An die hellbraune Türe meines Zimmers wird ein folierter Zettel mit der Aufschrift »Schutzisolierung« geklebt, davor ein kleiner Wagen mit allerhand Hygieneartikel geparkt. Denn ab sofort darf das Krankenhauspersonal sowie Besuch nur noch mit Maske und Handschuhen zu mir ins Zimmer kommen. Ich fühle mich wie ein Aussätziger. Doch eine meiner Lieblingskrankenschwestern beruhigt mich gleich: »Das hat nichts damit zu tun, dass du krank bist, sondern ist dafür da, dass du nicht krank wirst.« Aber immerhin: Meine Blutwerte sind gut genug, damit wir mit der nächsten Infusionsrunde starten können. Der Chemo-Nachschlag ist im Gegensatz zur ersten Ladung fast ein »Portiönchen«. Zwei kleine Infusionen à zehn Minuten rinnen in mich hinein, fertig. Unglaublich, wie schnell ich mich an diesen Vorgang gewöhne, obwohl ich mein Leben lang bisher keine einzige Infusion bekommen habe.

Zur Sicherheit bleibe ich noch eine Nacht im Krankenhaus, um zu sehen, wie ich das Ganze vertrage. Zum Glück macht mein Körper ganz gut mit und so verbringe ich den Tag im Krankenhaus mit Herumgehen, Zeitunglesen und Fernschauen. Und egal wo ich hinschaue: Ohne Desinfektionsmittel und Schutzmaske komme ich nicht aus. Denn wie die Ironie des Schicksals es will, fällt meine Krankheit zeitlich genau mit dem Ausbruch des Coronavirus zusammen. Nie in meinem Leben habe ich mich mit Hygienemaßnahmen beschäftigt, jetzt tut es die ganze Welt. Wie geht richtiges Händewaschen? Welches Mittel tötet Bakterien und Viren ab? Soll man draußen eine Schutzmaske tragen?
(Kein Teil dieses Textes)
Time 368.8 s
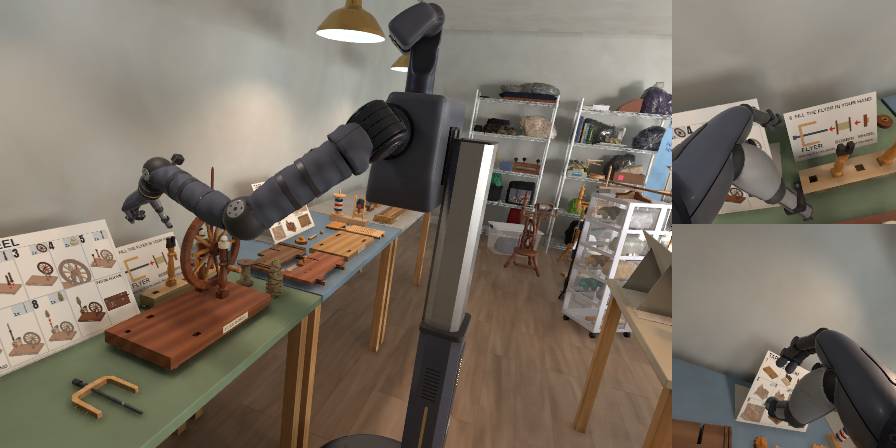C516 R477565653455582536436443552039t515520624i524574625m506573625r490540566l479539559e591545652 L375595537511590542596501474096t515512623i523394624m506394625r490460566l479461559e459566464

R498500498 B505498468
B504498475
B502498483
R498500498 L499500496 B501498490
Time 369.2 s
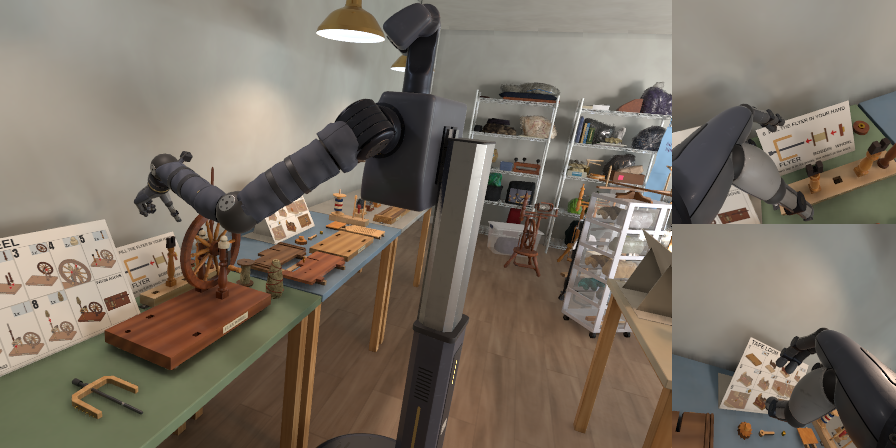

Wie gefährlich ist das neue Virus für Menschen? Auf letztere Frage gibt es immer eine Antwort: Vor allem Leute mit schwachem Immunsystem sollen aufpassen.

Bis vor wenigen Wochen hätte ich nicht zu dieser Gruppe gehört, jetzt ist das anders. Es ist ein komisches Gefühl, plötzlich derjenige zu sein, für den so etwas wirklich gefährlich werden könnte und nicht immer nur über »die anderen« zu sprechen. Nach einer kurzen Nacht im Spital darf ich endlich nach Hause. Die erste Runde ist geschafft und ich darf zum ersten Mal seit zehn Tagen – seitdem der Port-a-Cath in meine Brust operiert wurde – wieder richtig und ausgiebig duschen. Ich glaube, es ist die beste Dusche meines Lebens.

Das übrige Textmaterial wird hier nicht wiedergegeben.